Sabato 26 Marzo 2011

Yara, i vestiti al microscopio:
caccia a fibre lasciate dall'omicida

Non cercano soltanto nuove tracce biologiche estranee alla vittima: i Ris di Parma, che stanno compiendo minuziose analisi sui vestiti di Yara, sono anche a caccia di eventuali fibre tessili diverse da quelle degli indumenti della tredicenne, che possano essere ricondotte all'abbigliamento dell'assassino.

Le ricerche al microscopio sugli abiti puntano anche a rintracciare eventuali nuovi reperti che possano indicare agli investigatori dove è stata Yara prima di morire: ad esempio eventuali tracce di tappetini di una macchina, il fondo di un furgone, piuttosto che materiali riconducibili a luoghi specifici. Come potrebbero essere tracce di catrame o cemento, che potrebbero far pensare a un cantiere, oppure particelle di terriccio non riconducibili al campo di Chignolo d'Isola, dove il cadavere è stato trovato.

Gli esperti del Raggruppamento investigazioni scientifiche dei carabinieri stanno analizzando ogni centimetro quadrato degli indumenti, alla ricerca di nuovi profili genetici estranei oltre a quelli – maschile e femminile – già isolati su un guanto della tredicenne, che finora non hanno portato alcuna svolta significativa nelle indagini (non sono infatti risultati compatibili con nessuno dei profili acquisiti dagli inquirenti).

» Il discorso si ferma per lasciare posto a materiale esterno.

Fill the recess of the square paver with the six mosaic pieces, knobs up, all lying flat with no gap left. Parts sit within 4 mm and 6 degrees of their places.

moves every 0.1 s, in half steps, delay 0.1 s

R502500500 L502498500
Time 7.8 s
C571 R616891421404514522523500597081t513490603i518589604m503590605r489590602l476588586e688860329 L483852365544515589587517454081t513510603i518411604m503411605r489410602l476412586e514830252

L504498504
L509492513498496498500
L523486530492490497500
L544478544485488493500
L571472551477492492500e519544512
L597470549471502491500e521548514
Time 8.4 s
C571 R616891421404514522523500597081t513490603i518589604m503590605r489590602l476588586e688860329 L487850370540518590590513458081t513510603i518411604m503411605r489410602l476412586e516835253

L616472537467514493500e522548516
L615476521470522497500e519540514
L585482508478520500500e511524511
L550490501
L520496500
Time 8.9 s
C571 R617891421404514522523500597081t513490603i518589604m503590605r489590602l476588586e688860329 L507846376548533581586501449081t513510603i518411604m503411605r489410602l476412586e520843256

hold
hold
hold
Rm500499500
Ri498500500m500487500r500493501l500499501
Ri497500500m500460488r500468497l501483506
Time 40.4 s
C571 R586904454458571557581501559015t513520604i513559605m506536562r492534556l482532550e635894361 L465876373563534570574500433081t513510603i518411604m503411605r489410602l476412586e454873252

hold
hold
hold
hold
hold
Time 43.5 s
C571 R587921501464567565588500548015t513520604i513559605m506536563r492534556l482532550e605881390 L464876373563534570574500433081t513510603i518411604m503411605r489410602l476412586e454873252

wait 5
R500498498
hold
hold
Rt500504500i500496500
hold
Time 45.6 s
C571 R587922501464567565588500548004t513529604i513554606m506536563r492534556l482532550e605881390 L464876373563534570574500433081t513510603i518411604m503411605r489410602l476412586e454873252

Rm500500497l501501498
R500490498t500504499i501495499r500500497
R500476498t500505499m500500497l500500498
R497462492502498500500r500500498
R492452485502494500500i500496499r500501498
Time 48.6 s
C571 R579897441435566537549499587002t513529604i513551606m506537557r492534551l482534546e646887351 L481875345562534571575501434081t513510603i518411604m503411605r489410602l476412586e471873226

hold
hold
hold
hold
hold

Oltre al Dna, ci si concentra ora sull'analisi dei tessuti: forse, tra le fibre degli abiti di Yara potrebbe essere rimasto impigliato e custodito un filo, un brandello riconducibile agli indumenti indossati dall'assassino. Un'altra speranza a cui aggrapparsi in questa inchiesta che, per ora, sembra essere ancora lontana dall'epilogo che tutti si augurano.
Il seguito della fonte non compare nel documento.